Tennis Loyalists Protest Pickleball Takeover of Empty Courts
Buck Brogan
Mockitor Emeritus of Generational Disdain
Senior Contributor, Generational Trends

On a cloudy Saturday morning, a dozen tennis players gathered near the chain-link fence of their local park. The courts behind them, freshly striped for pickleball, hummed with the sharp pop-pop-pop of a dozen matches.
For many, it wasn’t the sound that hurt most. It was the sight. Four miniature courts, each buzzing with players, had replaced two full-sized tennis courts that once sat mostly empty. “It’s not about how often we used them,” one man in a faded U.S. Open cap insisted. “It’s about the principle.”
The irony hung in the air, almost as heavy as the damp smell of early spring. For years, the tennis courts had been quiet enough to host the occasional dog walker or rollerblader. Balls rarely echoed off the backboards. Nets sagged. Yet now, with pickleball’s surge, those spaces were suddenly valuable again—at least as a point of contention.
Some spoke of tradition, invoking the graceful arc of a serve or the satisfying thwack of a well-placed volley. Others leaned on nostalgia, remembering the courts as social hubs in decades past. But when asked how often they played, the answers wavered. “More before,” one admitted. “Before they took them.”
Have you ever noticed how scarcity feels sharper when someone else is enjoying what you ignored? It’s hard to let go, even of something you didn’t fully claim.
The local parks department defends the shift, pointing to surging pickleball demand and declining tennis participation. “We’re meeting the needs of the community,” the recreation director said, watching as teenagers, retirees, and young parents rotated through the new setup.

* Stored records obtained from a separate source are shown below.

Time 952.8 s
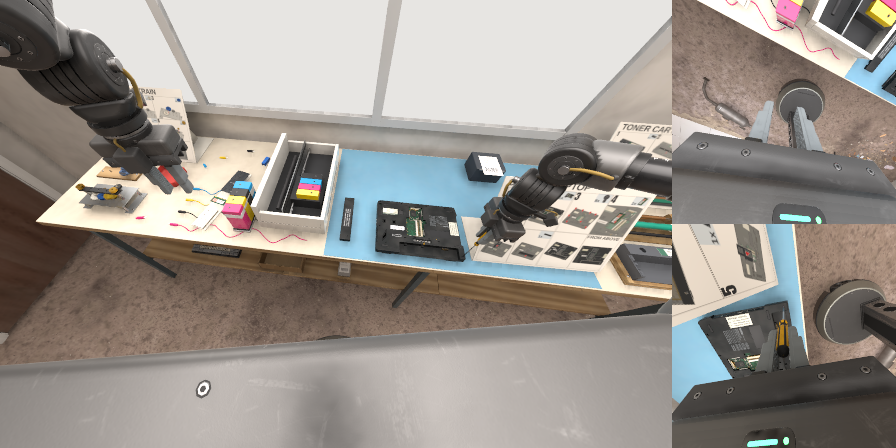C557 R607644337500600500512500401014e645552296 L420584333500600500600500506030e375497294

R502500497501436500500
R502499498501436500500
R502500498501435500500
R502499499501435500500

Still, tennis loyalists vow to keep pushing back. Some have petitioned for dedicated “tennis-only” hours. Others plan to stage rallies, complete with banners and vintage wooden rackets. Whether these efforts are about saving a sport or salvaging a sense of ownership remains unclear.
By noon, the protesters had thinned out. A few lingered at the fence, watching as the pickleball games rolled on, the sound carrying across the park. In the distance, an unused tennis court at another park sat quietly in the sun, waiting for someone to notice.